This post is by Elizabeth Huang.
Elizabeth works on the Publicity team. On the rare occasions she’s allowed to leave the law library, she can be found at the Maypole trying to understand new-fangled things like mobile telephones.
“This is what art is” – wrote Laura in her lovely post last week – “a narrative of noticing that allows others to notice too”. Notes too, has its own narrative of noticing – of selecting, curating, arranging. Each issue, we present material to be noted and I like to think that Notes can facilitate noticing in the same spirit as a work of art or piece of writing. ‘Notes on Noticing’ is thus a kind of homecoming, a reflection upon, and return to, what we ourselves do in the process of creating each issue.

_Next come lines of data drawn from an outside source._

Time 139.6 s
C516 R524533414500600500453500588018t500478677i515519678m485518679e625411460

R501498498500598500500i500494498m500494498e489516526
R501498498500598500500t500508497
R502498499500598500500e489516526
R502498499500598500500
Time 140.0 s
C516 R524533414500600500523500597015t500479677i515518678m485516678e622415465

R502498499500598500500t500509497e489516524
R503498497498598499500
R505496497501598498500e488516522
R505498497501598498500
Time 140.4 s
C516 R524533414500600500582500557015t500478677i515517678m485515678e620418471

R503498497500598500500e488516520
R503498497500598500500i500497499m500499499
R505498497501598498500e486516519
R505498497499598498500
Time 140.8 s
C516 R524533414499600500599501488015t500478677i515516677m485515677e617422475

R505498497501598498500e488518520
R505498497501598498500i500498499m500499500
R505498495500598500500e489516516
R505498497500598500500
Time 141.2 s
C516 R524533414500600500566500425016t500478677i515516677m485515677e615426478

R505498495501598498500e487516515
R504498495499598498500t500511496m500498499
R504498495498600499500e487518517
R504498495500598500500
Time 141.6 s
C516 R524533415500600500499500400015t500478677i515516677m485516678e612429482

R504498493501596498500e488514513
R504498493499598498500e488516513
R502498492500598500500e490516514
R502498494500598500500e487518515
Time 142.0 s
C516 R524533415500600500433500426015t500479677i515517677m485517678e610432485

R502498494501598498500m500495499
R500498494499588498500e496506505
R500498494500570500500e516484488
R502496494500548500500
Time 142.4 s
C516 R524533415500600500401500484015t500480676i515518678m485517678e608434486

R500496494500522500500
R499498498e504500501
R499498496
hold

In some ways, the act of noticing is a paradoxical one. Noticing requires un-noticing: to notice something demands a selective gaze. Rani Rachavelpula’s “twelve tolls of the church bell”, Anju Gaston’s “five pounds’ worth of twenty pence pieces”, Tom Pryce’s “earthy caramel pebbles” – all these are details, imagined perhaps, but chosen nonetheless. We do not know what else there was. Noticing is at once a process of recording down, and a process of forgetting. You focus your attention on a detail (a brushstroke, a line, a simile, a moment) and the rest recedes into the background.
At Notes, we find ourselves faced with this tension – what do we select? What do we leave out? How do we challenge and disrupt our own habits of noticing? Inevitably, every issue of Notes must be a fragment – a mere sliver of material, which we have carved out from our own (fallible and imperfect) noticing. But we accept that something is always lost in this translation between the eye which sees, and the I which interprets. Part of our work, I think, is to learn to notice that which the eye sees and does not instinctively like.
Noticing is a mindful thing, and ‘Notes on Noticing’ invites you to partake of its stillness: the pause at the end of a poem’s reading-out, the white margin surrounding an artwork. These are the moments which allow us to notice – “emptiness is another form of art”, writes Jamie Hancock – in these moments, our own narrative of noticing lies blank, and waits patiently to be written.